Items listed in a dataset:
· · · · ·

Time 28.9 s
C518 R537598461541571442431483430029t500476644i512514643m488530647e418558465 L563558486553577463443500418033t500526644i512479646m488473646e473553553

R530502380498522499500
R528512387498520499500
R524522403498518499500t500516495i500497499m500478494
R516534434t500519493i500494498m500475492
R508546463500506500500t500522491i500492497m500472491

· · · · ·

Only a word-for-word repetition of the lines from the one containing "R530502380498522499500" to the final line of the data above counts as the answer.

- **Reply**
R530502380498522499500
R528512387498520499500
R524522403498518499500t500516495i500497499m500478494
R516534434t500519493i500494498m500475492
R508546463500506500500t500522491i500492497m500472491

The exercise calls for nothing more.